Abstract
Intuitionistic Public Announcement Logic (IntPAL) proposed by Ma et al. (2014) aims at formalizing changes of an agent’s knowledge in a constructive manner. IntPAL can be regarded as an intuitionistic generalization of Public Announcement Logic (PAL) whose modal basis is the intuitionistic modal logic IK by Fischer Servi (1984) and Simpson (1994). We also refer to IK for the basis of this paper. Meanwhile, Nomura et al. (2015) provided a cut-free labelled sequent calculus based on the study of Maffezioli et al. (2010). In this paper, we introduce a labelled sequent calculus for IntPAL (we call it \(\mathbf {GIntPAL}\)) as both an intuitionistic variant of \(\mathbf {GPAL}\) and a public announcement extension of Simpson’s labelled calculus, and show that all theorems of the Hilbert axiomatization of IntPAL are also derivable in \(\mathbf {GIntPAL}\) with the cut rule. Then we prove the admissibility of the cut rule in \(\mathbf {GIntPAL}\) and also the soundness result for birelational Kripke semantics.
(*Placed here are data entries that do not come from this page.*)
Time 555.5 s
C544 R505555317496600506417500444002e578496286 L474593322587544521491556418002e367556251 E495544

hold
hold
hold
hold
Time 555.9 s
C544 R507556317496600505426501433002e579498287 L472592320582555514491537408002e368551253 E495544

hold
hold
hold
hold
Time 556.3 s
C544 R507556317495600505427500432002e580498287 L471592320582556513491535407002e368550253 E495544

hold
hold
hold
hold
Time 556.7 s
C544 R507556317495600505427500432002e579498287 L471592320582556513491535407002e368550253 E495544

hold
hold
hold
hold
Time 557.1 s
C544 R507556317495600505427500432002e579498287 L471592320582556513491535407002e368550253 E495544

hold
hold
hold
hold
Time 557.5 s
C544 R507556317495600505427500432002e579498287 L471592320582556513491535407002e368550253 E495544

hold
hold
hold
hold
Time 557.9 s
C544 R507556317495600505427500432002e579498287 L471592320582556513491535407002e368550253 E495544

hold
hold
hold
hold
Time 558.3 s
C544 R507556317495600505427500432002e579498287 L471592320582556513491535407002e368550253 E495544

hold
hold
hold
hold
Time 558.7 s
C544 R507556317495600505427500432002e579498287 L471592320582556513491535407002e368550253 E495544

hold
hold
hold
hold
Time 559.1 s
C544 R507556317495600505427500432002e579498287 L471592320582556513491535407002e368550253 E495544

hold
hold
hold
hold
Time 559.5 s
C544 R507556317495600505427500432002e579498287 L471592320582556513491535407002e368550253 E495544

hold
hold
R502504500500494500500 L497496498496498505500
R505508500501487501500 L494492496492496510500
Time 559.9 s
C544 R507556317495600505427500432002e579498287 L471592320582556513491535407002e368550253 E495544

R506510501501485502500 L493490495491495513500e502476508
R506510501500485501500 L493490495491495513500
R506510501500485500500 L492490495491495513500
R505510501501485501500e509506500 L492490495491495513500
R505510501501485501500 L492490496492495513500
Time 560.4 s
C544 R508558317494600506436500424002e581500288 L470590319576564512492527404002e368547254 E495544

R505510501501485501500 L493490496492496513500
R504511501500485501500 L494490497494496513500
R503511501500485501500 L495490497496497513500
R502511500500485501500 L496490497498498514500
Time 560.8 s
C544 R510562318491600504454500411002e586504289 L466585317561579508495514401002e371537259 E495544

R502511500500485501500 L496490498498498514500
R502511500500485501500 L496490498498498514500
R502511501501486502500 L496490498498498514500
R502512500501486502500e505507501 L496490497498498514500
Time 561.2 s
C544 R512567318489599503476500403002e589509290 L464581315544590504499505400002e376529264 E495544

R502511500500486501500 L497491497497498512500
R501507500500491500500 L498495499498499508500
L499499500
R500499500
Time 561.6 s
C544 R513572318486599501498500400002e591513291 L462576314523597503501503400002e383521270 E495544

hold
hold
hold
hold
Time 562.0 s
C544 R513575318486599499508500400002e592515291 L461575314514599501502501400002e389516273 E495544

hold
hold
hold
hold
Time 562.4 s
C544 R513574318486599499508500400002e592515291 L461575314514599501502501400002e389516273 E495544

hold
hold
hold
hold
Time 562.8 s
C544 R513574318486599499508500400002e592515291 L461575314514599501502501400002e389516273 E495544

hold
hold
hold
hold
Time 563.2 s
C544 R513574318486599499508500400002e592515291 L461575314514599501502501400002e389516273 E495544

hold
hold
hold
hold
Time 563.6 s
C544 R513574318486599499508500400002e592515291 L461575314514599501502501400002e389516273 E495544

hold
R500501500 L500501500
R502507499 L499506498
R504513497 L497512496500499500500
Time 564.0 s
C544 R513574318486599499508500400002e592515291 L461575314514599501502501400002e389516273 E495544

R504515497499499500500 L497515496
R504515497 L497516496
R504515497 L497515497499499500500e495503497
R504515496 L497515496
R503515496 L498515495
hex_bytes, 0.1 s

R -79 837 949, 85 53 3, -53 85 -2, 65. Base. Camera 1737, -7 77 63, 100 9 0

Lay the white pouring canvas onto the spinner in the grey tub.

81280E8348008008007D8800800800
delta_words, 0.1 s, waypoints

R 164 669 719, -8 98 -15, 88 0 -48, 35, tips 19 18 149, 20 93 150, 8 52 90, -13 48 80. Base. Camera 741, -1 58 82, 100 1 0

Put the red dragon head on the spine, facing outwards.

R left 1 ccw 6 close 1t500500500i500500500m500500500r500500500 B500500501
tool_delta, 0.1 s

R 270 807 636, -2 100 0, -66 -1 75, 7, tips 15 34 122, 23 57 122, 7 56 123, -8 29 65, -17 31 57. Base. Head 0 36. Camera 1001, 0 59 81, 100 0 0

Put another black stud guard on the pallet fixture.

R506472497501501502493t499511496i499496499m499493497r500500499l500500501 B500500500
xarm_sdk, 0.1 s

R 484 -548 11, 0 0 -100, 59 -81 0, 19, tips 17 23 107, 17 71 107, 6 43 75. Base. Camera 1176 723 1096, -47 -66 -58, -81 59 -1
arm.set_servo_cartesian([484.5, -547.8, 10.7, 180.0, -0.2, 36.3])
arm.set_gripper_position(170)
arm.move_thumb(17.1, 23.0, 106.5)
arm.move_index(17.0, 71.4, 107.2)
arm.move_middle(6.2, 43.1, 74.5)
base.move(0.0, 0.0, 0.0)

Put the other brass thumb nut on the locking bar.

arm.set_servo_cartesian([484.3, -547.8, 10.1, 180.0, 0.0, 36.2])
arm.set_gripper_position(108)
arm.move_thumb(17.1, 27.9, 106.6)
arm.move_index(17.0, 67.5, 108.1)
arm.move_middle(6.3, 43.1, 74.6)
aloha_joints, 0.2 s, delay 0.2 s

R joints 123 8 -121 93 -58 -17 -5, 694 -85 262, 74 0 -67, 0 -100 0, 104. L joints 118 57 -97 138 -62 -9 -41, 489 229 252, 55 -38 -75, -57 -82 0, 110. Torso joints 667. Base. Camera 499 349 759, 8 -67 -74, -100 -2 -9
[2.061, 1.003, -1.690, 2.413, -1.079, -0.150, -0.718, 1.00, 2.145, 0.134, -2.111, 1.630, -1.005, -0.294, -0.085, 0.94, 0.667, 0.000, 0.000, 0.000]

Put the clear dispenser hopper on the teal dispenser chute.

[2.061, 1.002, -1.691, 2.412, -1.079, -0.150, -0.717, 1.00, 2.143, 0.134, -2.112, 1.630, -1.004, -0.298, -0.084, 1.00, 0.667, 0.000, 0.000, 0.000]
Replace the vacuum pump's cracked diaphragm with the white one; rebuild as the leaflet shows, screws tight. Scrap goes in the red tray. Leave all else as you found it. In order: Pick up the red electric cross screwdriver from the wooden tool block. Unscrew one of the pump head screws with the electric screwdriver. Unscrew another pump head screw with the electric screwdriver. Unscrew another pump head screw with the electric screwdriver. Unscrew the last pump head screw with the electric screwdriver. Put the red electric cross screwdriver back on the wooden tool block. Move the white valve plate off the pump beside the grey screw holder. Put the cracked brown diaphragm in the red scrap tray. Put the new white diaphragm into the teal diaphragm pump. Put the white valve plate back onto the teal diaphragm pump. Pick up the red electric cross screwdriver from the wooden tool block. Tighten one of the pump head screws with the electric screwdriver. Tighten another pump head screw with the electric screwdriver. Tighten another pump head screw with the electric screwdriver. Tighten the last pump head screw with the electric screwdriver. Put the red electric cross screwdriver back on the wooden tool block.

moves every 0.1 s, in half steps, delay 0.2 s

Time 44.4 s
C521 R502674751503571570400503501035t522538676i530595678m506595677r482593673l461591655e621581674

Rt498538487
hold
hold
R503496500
Finally, we derive the semantic completeness of \(\mathbf {GIntPAL}\) as a corollary of these theorems.
Keywords
- Labelled Sequent Calculus
- Public Announcement Logic (PAL)
- Intuitionistic Modal Logic
- Description Logic Constructs
- Dynamic Epistemic Logic
These keywords were added by machine and not by the authors. This process is experimental and the keywords may be updated as the learning algorithm improves.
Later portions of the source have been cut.